Para pemimpin Afrika sedang mempertimbangkan pertukaran utang untuk iklim untuk mengurangi tingkat utang internasional yang tidak dapat dipertahankan dengan menyetujui tindakan dan komitmen iklim, sebuah strategi yang dapat membuktikan win-win untuk negara-negara yang paling terpukul di benua itu serta seluruh planet yang bergantung tentang hutan Gabon dan keanekaragaman hayati Madagaskar.
Strategi “pertukaran utang” untuk intervensi iklim mengemuka selama Konferensi Menteri Keuangan, Perencanaan, dan Pembangunan Ekonomi Afrika di Addis Ababa. Ini adalah model yang diadopsi di negara Samudra Hindia Seychelles, di mana 30% wilayahnya yang penting secara ekologis ditempatkan di bawah perlindungan laut sebagai bagian dari kesepakatan pertukaran utang 2018 yang inovatif.
Konferensi selama seminggu, yang diselenggarakan oleh Komisi Ekonomi PBB untuk Afrika (UNECA) hingga Selasa, berfokus pada tantangan yang dihadapi oleh orang Afrika saat mereka menghadapi banjir, kekeringan, kerawanan pangan, dan dampak iklim terkait yang secara tidak proporsional memengaruhi negara mereka.
Pada saat yang sama, para pemimpin Afrika berusaha untuk memajukan ekonomi mereka sambil memikul beban utang yang sangat berat, bahkan ketika mereka terus pulih dari dampak pandemi COVID-19. Hanan Morsi dari UNECA mengingatkan peserta bahwa di 10 negara termiskin-berbagai negara seperti Burundi, Sudan Selatan dan Malawi-antara 60% dan 82% orang hidup dalam kemiskinan.
?Keluar dari tingkat pendapatan dan kekayaan yang rendah sekarang menjadi lebih menantang oleh perubahan iklim seperti yang terlihat pada banjir baru-baru ini di Madagaskar, Malawi, dan Mozambik,? kata Albert Muchanga, komisaris Perdagangan dan Industri Komisi Uni Afrika. ?Kita harus menambahkan ini, krisis utang menjulang yang dapat merusak semua pencapaian pertumbuhan selama 23 tahun terakhir.”
Pada 2022, rasio utang pemerintah terhadap PDB di Afrika adalah 64,5%, kata UNECA. Beberapa ahli menyebutkannya setinggi 70% atau lebih, termasuk penulis laporan tahun 2021 yang mengeksplorasi manfaat pertukaran utang untuk iklim.
“Ada potensi untuk mengatasi krisis ini melalui pembiayaan utang tujuan umum terkait dengan indikator kinerja utama (KPI) iklim dan alam,” kata penulis laporan. “Untuk negara-negara Afrika yang sangat berutang, ini bisa melalui konversi atau pertukaran utang untuk iklim dan alam.”

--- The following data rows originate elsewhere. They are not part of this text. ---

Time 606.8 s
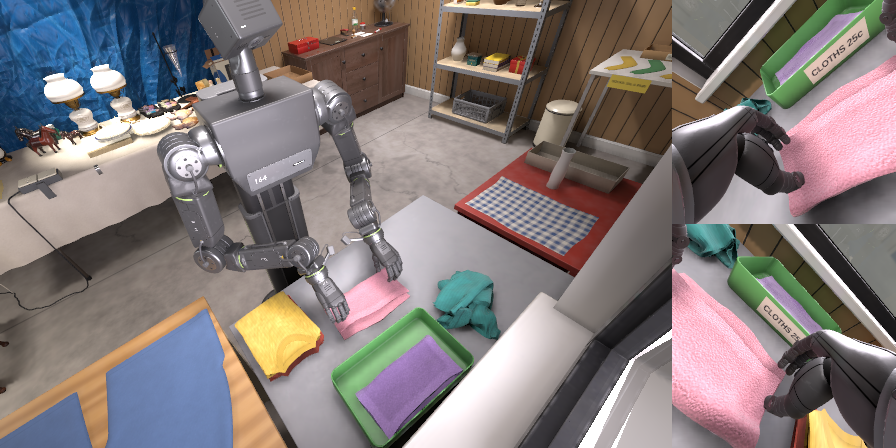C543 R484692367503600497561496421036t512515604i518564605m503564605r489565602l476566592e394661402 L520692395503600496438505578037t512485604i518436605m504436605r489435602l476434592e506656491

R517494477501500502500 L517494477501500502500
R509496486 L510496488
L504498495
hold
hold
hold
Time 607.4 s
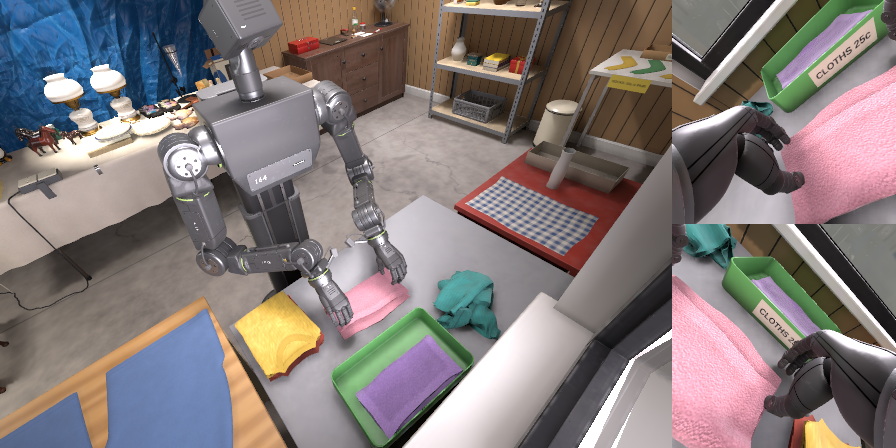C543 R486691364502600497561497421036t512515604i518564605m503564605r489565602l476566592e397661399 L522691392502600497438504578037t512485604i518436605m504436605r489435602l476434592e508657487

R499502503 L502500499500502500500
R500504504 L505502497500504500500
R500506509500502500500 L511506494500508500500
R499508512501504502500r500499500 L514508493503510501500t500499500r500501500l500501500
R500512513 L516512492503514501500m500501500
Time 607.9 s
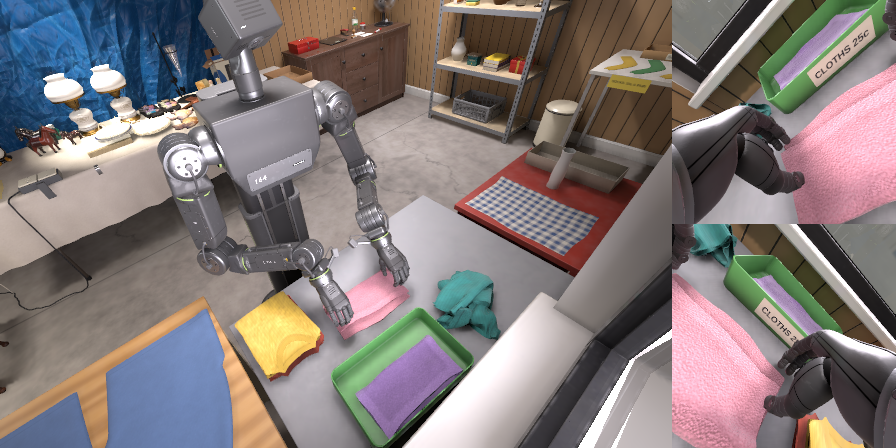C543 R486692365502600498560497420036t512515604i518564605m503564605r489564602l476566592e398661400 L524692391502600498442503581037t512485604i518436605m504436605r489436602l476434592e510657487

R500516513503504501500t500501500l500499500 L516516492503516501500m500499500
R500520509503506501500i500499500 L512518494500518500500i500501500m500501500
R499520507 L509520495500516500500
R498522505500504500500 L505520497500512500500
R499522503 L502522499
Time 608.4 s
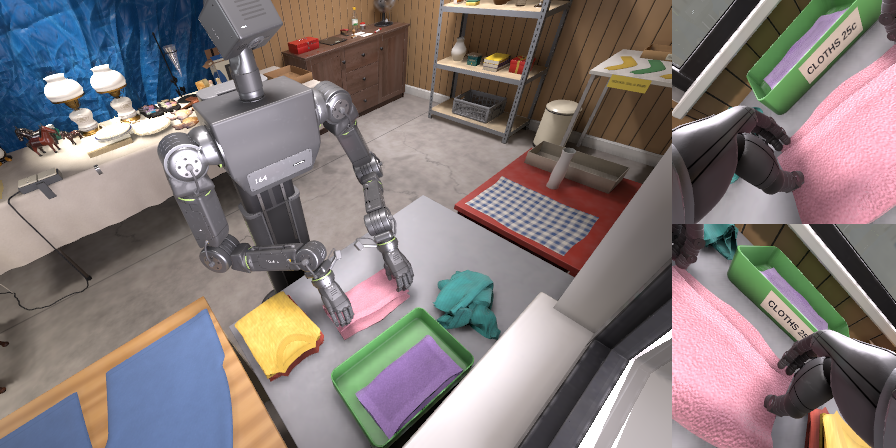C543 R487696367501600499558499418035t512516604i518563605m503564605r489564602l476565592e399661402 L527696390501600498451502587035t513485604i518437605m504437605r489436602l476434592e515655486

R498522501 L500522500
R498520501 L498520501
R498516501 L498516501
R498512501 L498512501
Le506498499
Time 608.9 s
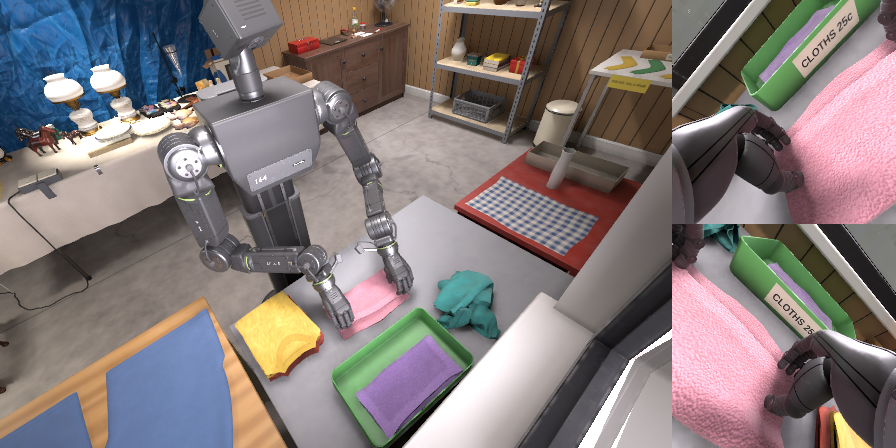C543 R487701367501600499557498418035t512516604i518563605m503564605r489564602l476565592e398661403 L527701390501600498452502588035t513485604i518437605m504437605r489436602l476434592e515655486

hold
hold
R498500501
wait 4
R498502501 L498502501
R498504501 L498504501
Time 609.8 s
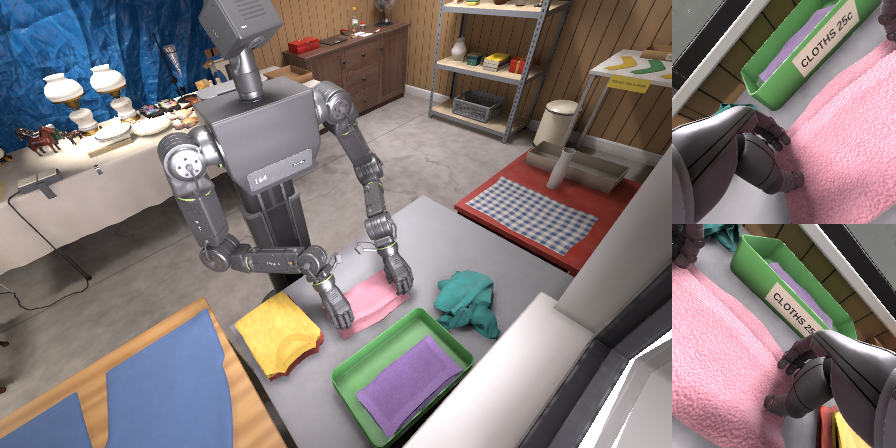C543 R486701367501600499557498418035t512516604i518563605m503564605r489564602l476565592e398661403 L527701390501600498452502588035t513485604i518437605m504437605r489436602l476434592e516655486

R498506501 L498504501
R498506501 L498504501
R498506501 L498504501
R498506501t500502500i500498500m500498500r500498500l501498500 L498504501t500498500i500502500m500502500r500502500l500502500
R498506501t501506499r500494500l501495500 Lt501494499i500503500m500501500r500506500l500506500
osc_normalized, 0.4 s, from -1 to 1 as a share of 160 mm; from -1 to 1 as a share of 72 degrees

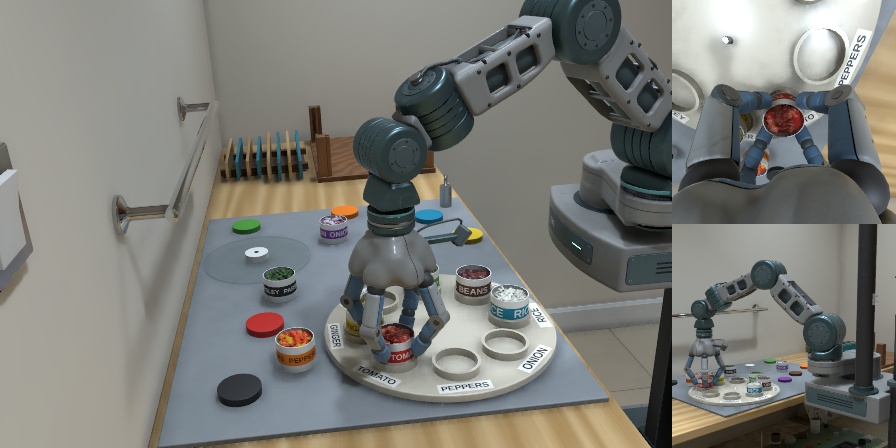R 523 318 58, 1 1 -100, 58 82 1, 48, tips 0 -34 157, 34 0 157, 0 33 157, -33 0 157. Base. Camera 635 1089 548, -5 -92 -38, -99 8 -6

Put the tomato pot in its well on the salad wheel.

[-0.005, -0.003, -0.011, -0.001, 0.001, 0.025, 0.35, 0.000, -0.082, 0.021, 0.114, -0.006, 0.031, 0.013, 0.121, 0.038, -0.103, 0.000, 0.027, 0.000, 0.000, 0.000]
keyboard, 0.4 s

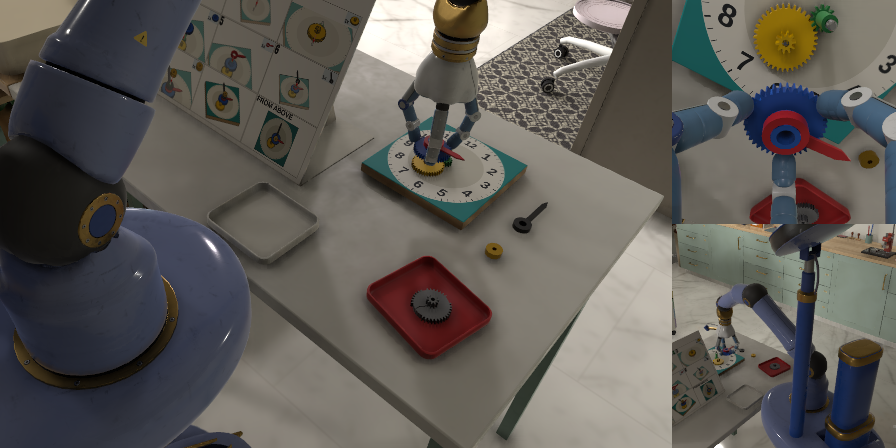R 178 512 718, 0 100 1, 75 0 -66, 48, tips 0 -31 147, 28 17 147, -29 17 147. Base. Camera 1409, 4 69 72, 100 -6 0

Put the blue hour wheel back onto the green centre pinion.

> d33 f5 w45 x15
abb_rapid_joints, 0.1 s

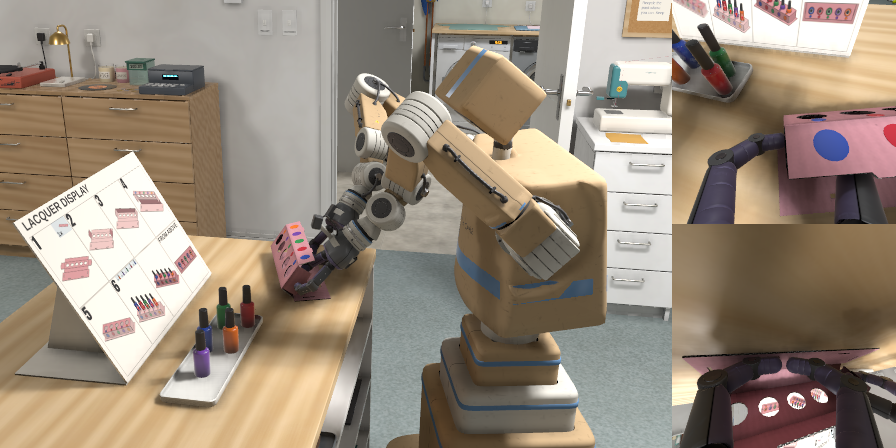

Ini adalah salah satu cara untuk meringankan tekanan ekonomi pada setidaknya 22 negara Afrika yang menghadapi krisis utang, termasuk negara-negara Sahel yang mempertahankan agenda pertukaran iklim selama pertemuan baru-baru ini di Niamey, Niger. Pertukaran adalah solusi yang telah diterapkan di tempat lain, termasuk Belize, Barbados, dan sekarang Ekuador, dan memungkinkan negara-negara termiskin untuk berinvestasi dalam ketahanan dan adaptasi iklim.
“Negara-negara yang berjuang untuk memenuhi pembayaran utang tidak akan dapat berinvestasi dalam Tujuan Pembangunan Berkelanjutan dan aksi iklim selama bertahun-tahun,” kata Achim Steiner dari Program Pembangunan PBB selama forum Sciences Po bulan lalu. “Selanjutnya, pasar modal akan mengunci ekonomi berkembang dari keuangan baru yang mereka butuhkan untuk bergerak maju.”
Seperti Steiner, para pemimpin Afrika menekankan perlunya pertukaran utang untuk alam dan utang untuk iklim, tetapi itu membutuhkan kerja sama dari China dan kreditor lainnya, termasuk G20, Dana Moneter Internasional (IMF), Bank Dunia, dan Pembangunan Afrika Bank.
“Agar swap benar-benar berdampak, jumlah dan ukuran transaksi harus ditingkatkan secara signifikan,” kata IMF. “Ini berarti mengatasi hambatan untuk mengukur dan meningkatkan persyaratan keuangan di mana pertukaran dilakukan.”
Pasca Afrika mencari pertukaran utang untuk iklim untuk membiayai tindakan muncul pertama kali di Sustainability Times.